Este ano, o tradicional «uptober» não aconteceu, com o preço do Bitcoin (BTC) a cair 3,69% no fecho mensal. Retrospectiva desta decepção, que se apresenta como o pior mês de outubro desde 2014.
Bitcoin (BTC) cai 3,69% em outubro
Tradicionalmente, o preço do Bitcoin (BTC) apresenta-se em alta no mês de outubro, o que levou à popularização do famoso termo «uptober». Embora isso seja geralmente verdade, não é uma regra imutável, como ficou demonstrado pela terceira vez em 2025.
E por um bom motivo: embora o mês tenha começado bem, com uma alta histórica (ATH) acima de US$ 126.000 em 6 de outubro, o fechamento mensal foi marcado por uma queda de 3,69%, registrando o pior desempenho do BTC para um mês de outubro desde 2014:

Isso ilustra perfeitamente o ditado que diz que «o desempenho passado não é garantia de desempenho futuro». No entanto, é importante contextualizar essa queda mensal.
Em primeiro lugar, tal desempenho está longe de ser catastrófico. Além disso, ele ocorre no contexto de uma recuperação de 565%, que dura desde janeiro de 2023:

Assim, são necessárias fases corretivas e, embora seja impossível prever quando, sabemos que, mais cedo ou mais tarde, ocorrerá uma queda, marcando o início de um mercado em baixa.
Mais concretamente, lembremos que o BTC, e com ele a maior parte do ecossistema criptográfico, sofreu turbulências durante o mês de outubro com o recrudescimento das tensões entre a China e os Estados Unidos, com Donald Trump a colocar novamente em cima da mesa a questão dos direitos aduaneiros.
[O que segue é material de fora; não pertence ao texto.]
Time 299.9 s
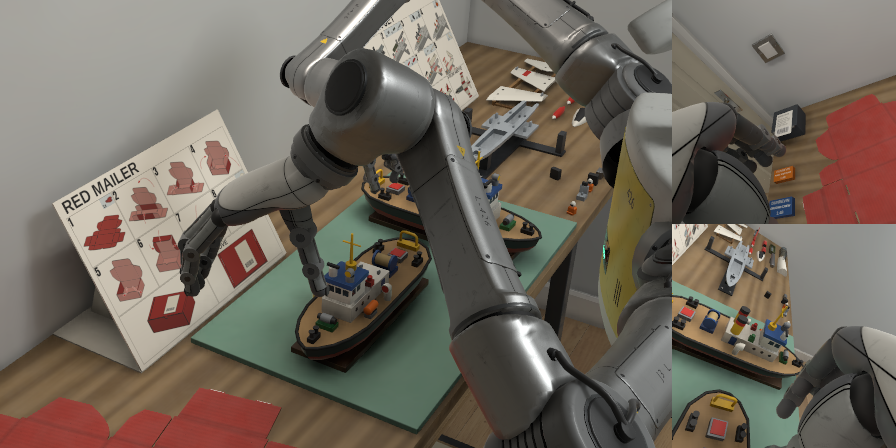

Um impressionante crash ocorreu em 10 de outubro, mas os mercados parecem ter se acalmado, enquanto um acordo foi alcançado entre as duas potências mundiais.
Agora que novembro já começou, poderemos ver qual será o desempenho do BTC nas próximas semanas, já que este mês é historicamente aquele com a maior alta média, de 42,51%. Mais uma vez, porém, é importante não se prender aos padrões do passado e ter em mente que «o mercado está sempre certo».
Enquanto isso, o preço de um bitcoin é de US$ 110.250 no momento da redação deste artigo, um aumento de 0,35% nas últimas 24 horas.